Hand stealing data

A new version of the ViperSoftX information-stealing malware has been discovered with a broader range of targets, including targeting the KeePass and 1Password password managers.

The report comes from researchers at Trend Micro, who state that ViperSoftX now targets more cryptocurrency wallets than before, can infect different browsers besides Chrome, and is also starting to target password managers.

Finally, the newest version of the information-stealing malware features stronger code encryption and features to evade detection by security software.

ViperSoftX's latest execution flow
ViperSoftX's latest execution flow (Trend Micro)

Worldwide targeting

ViperSoftX is an information-stealing malware that steals various data from infected computers. The malware is also known to install a malicious extension named VenomSoftX on the Chrome browser.

In the latest version analyzed by Trend Micro, the targeted browsers now include Brave, Edge, Opera, and Firefox too.

The malware was first documented in 2020 as a JavaScript-based RAT (remote access trojan) and cryptocurrency hijacker. However, in November 2022, Avast reported that ViperSoftX was circulating a new, much more potent version.

Avast said at the time that it had detected and stopped 93,000 attacks against its clients between January and November 2022, with most victims residing in the U.S., Italy, Brazil, and India.

This week, Trend Micro reported that ViperSoftX targets both the consumer and enterprise sectors, with Australia, Japan, the United States, India, Taiwan, Malaysia, France, and Italy accounting for over 50% of the detected activity.

Overview of ViperSoftX targets
Overview of ViperSoftX targets (Trend Micro)

Based on the analysts' observations, the malware typically arrives as software cracks, activators, or key generators, hiding within benign-appearing software.

Expanded targets

In the version documented by Avast, VenomSoftX targeted Blockchain, Binance, Kraken, eToro, Coinbase, Gate.io, and Kucoin crypto wallets.

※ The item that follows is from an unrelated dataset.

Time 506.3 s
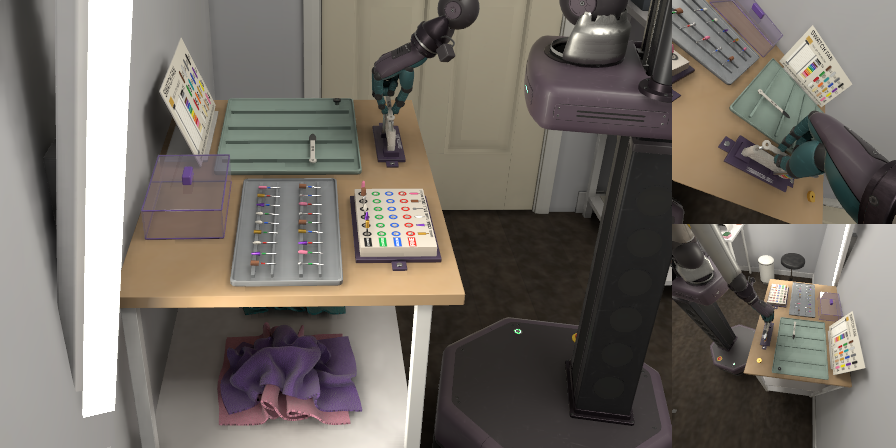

However, in the latest variant, Trend Micro spotted increased functionality that steals from the following additional wallets:

  • Armory
  • Atomic Wallet
  • Binance
  • Bitcoin
  • Blockstream Green
  • Coinomi
  • Delta
  • Electrum
  • Exodus
  • Guarda
  • Jaxx Liberty
  • Ledger Live
  • Trezor Bridge
  • Coin98
  • Coinbase
  • MetaMask
  • Enkrypt

Of particular interest, Trend Micro also reports that ViperSoftX is now checking for files associated with two password managers, namely 1Password and KeePass 2, attempting to steal data stored in their browser extensions.

Scanning for password managers
Scanning for password managers (Trend Micro)

The analysts checked if the malware incorporated an exploit for CVE-2023-24055, which allows the retrieval of stored passwords in plaintext form but could not find any evidence of this exploitation.

However, Trend Micro told BleepingComputer that it's possible that if password managers are detected, the threat actors could target them with malicious activity in the later stages of the attack.

"As of the time of the writing, There was no clear detail that we can gather from the codes of the malware except to send the data gathered from getting the configuration files. The KeePass section of the code was not present on external researchers’ reports, so we know that it is a later addition," Trend Micro told BleepingComputer.

"It is only apparent though that after gathering these intel (wallets and password configuration) is that it will send it to its C2 should they exist."

"One angle that we are looking into though is the likelihood of receiving back another set of codes/commands which would serve as remote functions in order to proceed with further functions (since it has the capability to work akin to a backdoor)."

Better protection

The new version of ViperSoftX employs several anti-detection, anti-analysis, and stealth-boosting features, starting from now using DLL sideloading to execute on the target system in the context of a trusted process, avoiding raising any alarms.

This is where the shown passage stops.